Os mais perigosos são aqueles que, com um sorriso nos lábios e a poder de repetir muitos chavões sobre liberdade, democracia e progresso, convencem as massas da sua idoneidade.
E o que é que temos pela Europa que não vota em comunistas?
Um antigo primeiro-ministro português que abandonou o mandato a meio para subir a um poleiro maior;
uma antiga primeira-ministra britânica que começou uma guerra com a Argentina para inverter a queda de popularidade;
um antigo primeiro-ministro italiano que controla os meios de comunicação do país e que teve de se defender em tribunal de acusações de sexo com menores;
um antigo primeiro-ministro luxemburguês envolvido num grande esquema de fraude fiscal;
um antigo ministro das Finanças francês acusado de violar uma criada, e por aí fora.
Os horrores vão-se somando a um ritmo frenético.

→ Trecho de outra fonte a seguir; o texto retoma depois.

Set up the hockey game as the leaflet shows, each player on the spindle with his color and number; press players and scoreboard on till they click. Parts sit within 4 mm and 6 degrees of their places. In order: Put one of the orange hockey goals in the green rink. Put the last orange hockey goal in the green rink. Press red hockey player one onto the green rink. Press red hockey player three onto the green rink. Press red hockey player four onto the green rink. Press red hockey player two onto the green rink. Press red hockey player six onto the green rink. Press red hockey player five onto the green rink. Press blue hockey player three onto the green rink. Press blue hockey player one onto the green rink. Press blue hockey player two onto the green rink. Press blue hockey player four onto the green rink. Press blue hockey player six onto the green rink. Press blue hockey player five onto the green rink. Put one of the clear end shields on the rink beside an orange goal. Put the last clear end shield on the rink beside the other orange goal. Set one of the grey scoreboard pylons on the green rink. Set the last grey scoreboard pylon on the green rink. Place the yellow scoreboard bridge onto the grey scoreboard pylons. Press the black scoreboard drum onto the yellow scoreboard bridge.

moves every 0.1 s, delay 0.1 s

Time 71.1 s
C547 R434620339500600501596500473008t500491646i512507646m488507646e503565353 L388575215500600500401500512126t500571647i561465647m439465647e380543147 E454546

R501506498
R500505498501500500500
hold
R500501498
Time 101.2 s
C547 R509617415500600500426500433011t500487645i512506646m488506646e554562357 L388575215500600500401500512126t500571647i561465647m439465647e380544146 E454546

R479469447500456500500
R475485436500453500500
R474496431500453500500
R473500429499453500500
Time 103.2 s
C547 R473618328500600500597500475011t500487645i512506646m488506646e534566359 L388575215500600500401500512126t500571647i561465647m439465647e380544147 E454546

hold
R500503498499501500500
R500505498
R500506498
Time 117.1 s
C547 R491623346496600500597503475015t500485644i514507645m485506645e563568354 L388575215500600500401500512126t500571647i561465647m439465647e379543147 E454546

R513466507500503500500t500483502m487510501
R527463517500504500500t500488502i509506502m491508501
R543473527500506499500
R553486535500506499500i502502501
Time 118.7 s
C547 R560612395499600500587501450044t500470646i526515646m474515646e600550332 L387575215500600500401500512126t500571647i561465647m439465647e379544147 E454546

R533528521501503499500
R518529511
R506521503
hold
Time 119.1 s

Sem contar, repito, com o TTIP que não anda a preocupar ninguém por agora, ainda que seja
um maciço ataque ao estado social e à soberania nacional.

E é dos comunistas que não têm qualquer poder que devo ter medo?
São eles que não podem subir ao poder?
Que país e continente masoquistas. Andam todos tão cheios de peneira porque aprenderam as lições do passado, o que é fácil de aprender;
ficaria mais impressionado se andassem a tomar ilações do presente que nos corre debaixo do nariz.